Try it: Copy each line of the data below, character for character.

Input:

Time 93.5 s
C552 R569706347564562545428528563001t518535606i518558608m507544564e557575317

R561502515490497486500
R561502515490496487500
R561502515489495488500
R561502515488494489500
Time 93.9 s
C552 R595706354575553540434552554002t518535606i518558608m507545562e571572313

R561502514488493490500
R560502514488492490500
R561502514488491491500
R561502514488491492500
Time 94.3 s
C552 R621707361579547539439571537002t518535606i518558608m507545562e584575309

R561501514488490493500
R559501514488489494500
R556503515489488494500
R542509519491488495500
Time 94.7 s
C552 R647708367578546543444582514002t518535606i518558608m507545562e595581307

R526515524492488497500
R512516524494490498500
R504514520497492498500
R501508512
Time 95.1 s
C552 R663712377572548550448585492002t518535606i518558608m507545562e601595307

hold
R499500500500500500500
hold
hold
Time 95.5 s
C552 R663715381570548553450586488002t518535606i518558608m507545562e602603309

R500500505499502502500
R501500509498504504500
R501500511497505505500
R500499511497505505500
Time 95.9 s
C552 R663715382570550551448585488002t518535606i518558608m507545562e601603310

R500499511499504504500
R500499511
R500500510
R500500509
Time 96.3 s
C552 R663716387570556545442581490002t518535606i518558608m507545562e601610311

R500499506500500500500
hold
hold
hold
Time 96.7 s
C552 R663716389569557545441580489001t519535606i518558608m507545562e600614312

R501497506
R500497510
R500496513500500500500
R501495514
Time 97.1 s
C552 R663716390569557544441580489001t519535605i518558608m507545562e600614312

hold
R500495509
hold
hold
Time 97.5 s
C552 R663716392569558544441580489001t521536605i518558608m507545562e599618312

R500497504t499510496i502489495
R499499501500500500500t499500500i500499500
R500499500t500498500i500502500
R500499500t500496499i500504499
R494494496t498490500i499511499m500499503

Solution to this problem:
Time 93.5 s
C552 R569706347564562545428528563001t518535606i518558608m507544564e557575317

R561502515490497486500
R561502515490496487500
R561502515489495488500
R561502515488494489500
Time 93.9 s
C552 R595706354575553540434552554002t518535606i518558608m507545562e571572313

R561502514488493490500
R560502514488492490500
R561502514488491491500
R561502514488491492500
Time 94.3 s
C552 R621707361579547539439571537002t518535606i518558608m507545562e584575309

R561501514488490493500
R559501514488489494500
R556503515489488494500
R542509519491488495500
Time 94.7 s
C552 R647708367578546543444582514002t518535606i518558608m507545562e595581307

R526515524492488497500
R512516524494490498500
R504514520497492498500
R501508512
Time 95.1 s
C552 R663712377572548550448585492002t518535606i518558608m507545562e601595307

hold
R499500500500500500500
hold
hold
Time 95.5 s
C552 R663715381570548553450586488002t518535606i518558608m507545562e602603309

R500500505499502502500
R501500509498504504500
R501500511497505505500
R500499511497505505500
Time 95.9 s
C552 R663715382570550551448585488002t518535606i518558608m507545562e601603310

R500499511499504504500
R500499511
R500500510
R500500509
Time 96.3 s
C552 R663716387570556545442581490002t518535606i518558608m507545562e601610311

R500499506500500500500
hold
hold
hold
Time 96.7 s
C552 R663716389569557545441580489001t519535606i518558608m507545562e600614312

R501497506
R500497510
R500496513500500500500
R501495514
Time 97.1 s
C552 R663716390569557544441580489001t519535605i518558608m507545562e600614312

hold
R500495509
hold
hold
Time 97.5 s
C552 R663716392569558544441580489001t521536605i518558608m507545562e599618312

R500497504t499510496i502489495
R499499501500500500500t499500500i500499500
R500499500t500498500i500502500
R500499500t500496499i500504499
R494494496t498490500i499511499m500499503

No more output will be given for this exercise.